От рождения одна нога у него короче другой, и он прихрамывает едва заметно, но всегда это помнит и мучается этим. Морит себя голодом, чтобы не растолстеть; целыми днями ничего не ест, кроме нескольких бисквитов, пьет содовую воду и жует мастику, чтобы угомонить желудок: чем легче тело, тем хромота незаметнее.
«Он очень тонок, так тонок, что лицо его кажется почти детским, и необыкновенно бледен» (Lady Blessington, 1823). Бледность и худоба, особенно в юности, делали его «почти прозрачным». Потом пополнел, но это его не испортило. «Я захотел увидеть его, и мне показалось, что передо мною Аполлон Бельведерский» (Franc. Guerazzi).
«Споткнувшимся о звезду и охромевшим ангелом» кажется другим, а себе самому — калекою, «уродом» (The difformed transformed, «Преображенный Урод» — это он сам), «хромым дьяволом».
О тогдашнем знаменитом щеголе, денди Бреммеле, говорит не иначе как с дрожью зависти. Демонизм — дендизм. Демон — денди высшего полета, высшего неземного света, метафизический прообраз щеголя Бреммеля,[25]
«законодатель изяществ», arbiter elegantiarum.И все это — личина. Но личина прирастает к лицу. Другие обмануты ею, он сам почти обманут. Похож на того шалуна, который нарядился чертом в свежесодранную козлиную шкуру, чтобы пугать людей, а когда шкура прилипла к телу, хочет содрать ее и не может.
Тяжело быть пугалом, но уж если на то пошло, то чем хуже, тем лучше. Настоящий демон овладевает ряженым — «демон иронии», «демон превратности», который заставляет человека говорить и делать не то, что он хочет: хочет сказать «да», а говорит «нет»; хочет любить, а ненавидит; хочет плакать, а смеется.

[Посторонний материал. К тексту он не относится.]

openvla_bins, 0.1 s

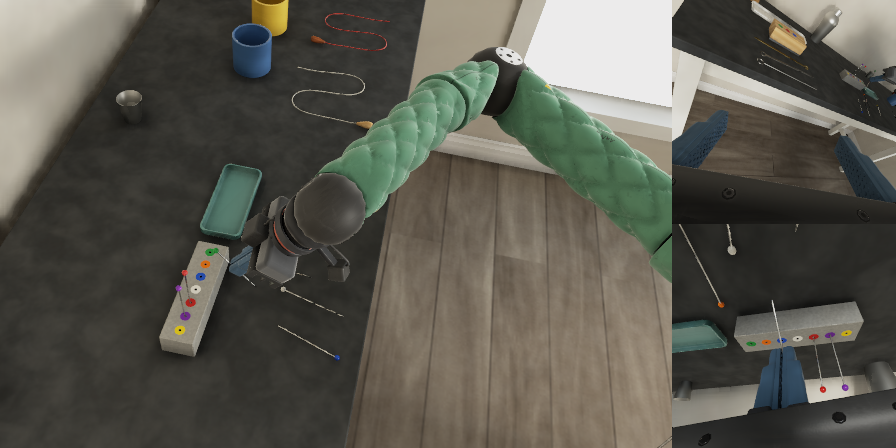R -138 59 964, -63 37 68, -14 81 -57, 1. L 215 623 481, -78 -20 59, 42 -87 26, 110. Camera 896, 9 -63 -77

«У меня какая-то судорожная веселость или смех без веселья, которого я не могу понять и победить и который, несмотря ни на что, меня не облегчает, но постороннему человеку я могу казаться самым веселым малым».
Это скользкая дорожка: только ступи на нее, — как с ледяной горы покатишься. Так покатился Байрон.
Это началось рано, едва ли не с первых проблесков сознания.
В столкновениях с матерью весь «демонизм» его с тем бесстыдством боли, «цинизмом страдания», которые свойственны «демону превратности», — уже налицо. Если верить всему, что этот 15-летний мальчик говорит и делает с матерью, все-таки любимой и любящей, несмотря на все страшное несходство или, вернее, страшное сходство характеров, то в самом деле можно счесть его за изверга.
В письмах к сестре Августе он называет мать не иначе как «старухою», «вдовою», «Гидрою». «Лицо мое исказилось, когда я узнал, что она приехала…» (1806). «Я начинаю думать, что она сумасшедшая… И такую женщину я должен называть матерью!.. Какое счастье, что она только моя мать, а не жена и что я могу расстаться с нею, когда хочу!..» (1804).
Одна из ссор их была так ужасна, что оба отправились порознь к аптекарю, узнать, не брал ли другой яду, чтоб отравиться.
Уже взрослый, купаясь однажды (1810), указал на свою хромую ногу приятелю и заговорил о матери.
«Этим я обязан ее ложной стыдливости во время родов. А между тем как помню себя, она не переставала меня попрекать и мучить. За несколько дней до нашей последней разлуки в припадке бешенства прокляла меня и пожелала, чтобы душа моя была так же искалечена, как тело».
А все-таки они любили друг друга: если бы меньше любили, то не мучились бы так. Только не понимали, что любят. Когда она умерла, он просидел всю ночь один у ее изголовья, рыдая: понял наконец, что любит.
С женою повторилось то же, что с матерью, только еще с большею мукою.